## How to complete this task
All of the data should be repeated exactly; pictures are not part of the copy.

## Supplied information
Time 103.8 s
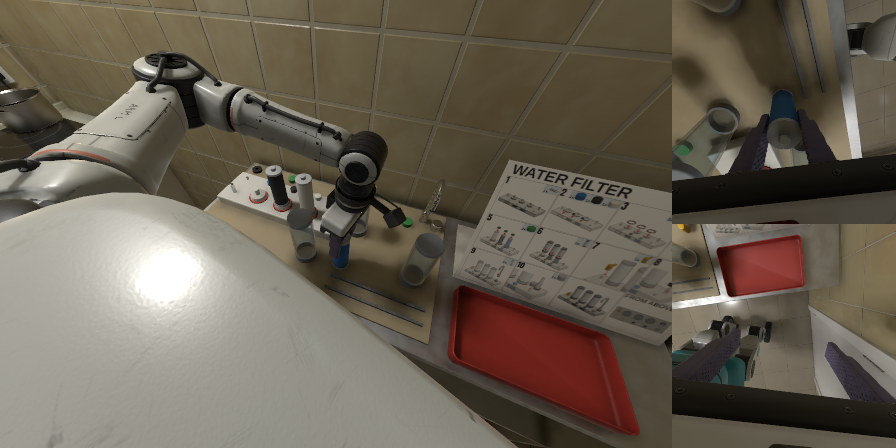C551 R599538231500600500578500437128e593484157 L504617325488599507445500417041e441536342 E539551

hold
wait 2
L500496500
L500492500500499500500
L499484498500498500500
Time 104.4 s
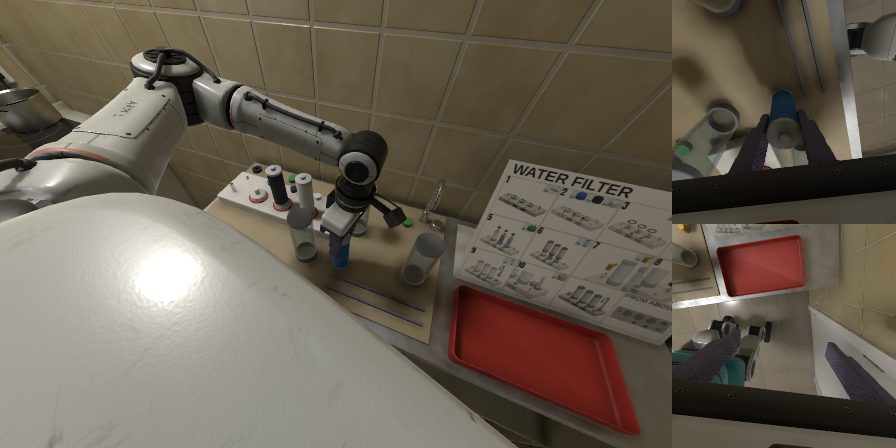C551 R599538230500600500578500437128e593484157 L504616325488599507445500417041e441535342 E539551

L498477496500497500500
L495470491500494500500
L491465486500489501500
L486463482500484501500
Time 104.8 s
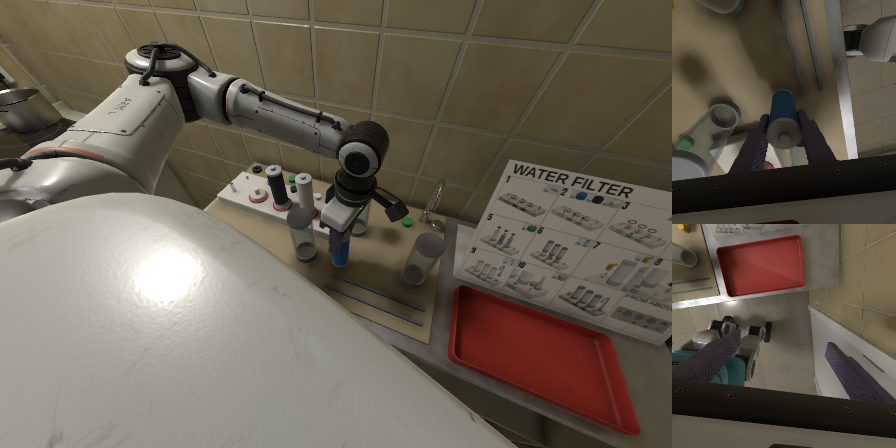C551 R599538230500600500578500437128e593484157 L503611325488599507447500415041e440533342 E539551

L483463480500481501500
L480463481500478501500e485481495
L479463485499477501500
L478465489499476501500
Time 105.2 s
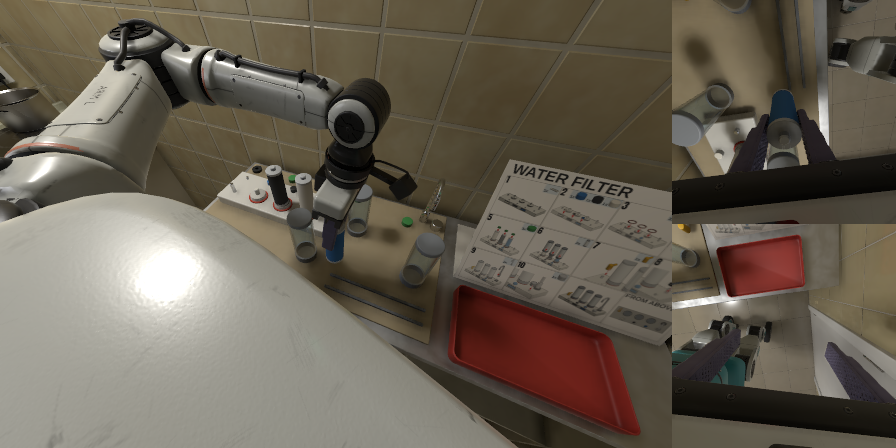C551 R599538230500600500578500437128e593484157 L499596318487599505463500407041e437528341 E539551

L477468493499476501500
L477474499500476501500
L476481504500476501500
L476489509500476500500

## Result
Time 103.8 s
C551 R599538231500600500578500437128e593484157 L504617325488599507445500417041e441536342 E539551

hold
wait 2
L500496500
L500492500500499500500
L499484498500498500500
Time 104.4 s
C551 R599538230500600500578500437128e593484157 L504616325488599507445500417041e441535342 E539551

L498477496500497500500
L495470491500494500500
L491465486500489501500
L486463482500484501500
Time 104.8 s
C551 R599538230500600500578500437128e593484157 L503611325488599507447500415041e440533342 E539551

L483463480500481501500
L480463481500478501500e485481495
L479463485499477501500
L478465489499476501500
Time 105.2 s
C551 R599538230500600500578500437128e593484157 L499596318487599505463500407041e437528341 E539551

L477468493499476501500
L477474499500476501500
L476481504500476501500
L476489509500476500500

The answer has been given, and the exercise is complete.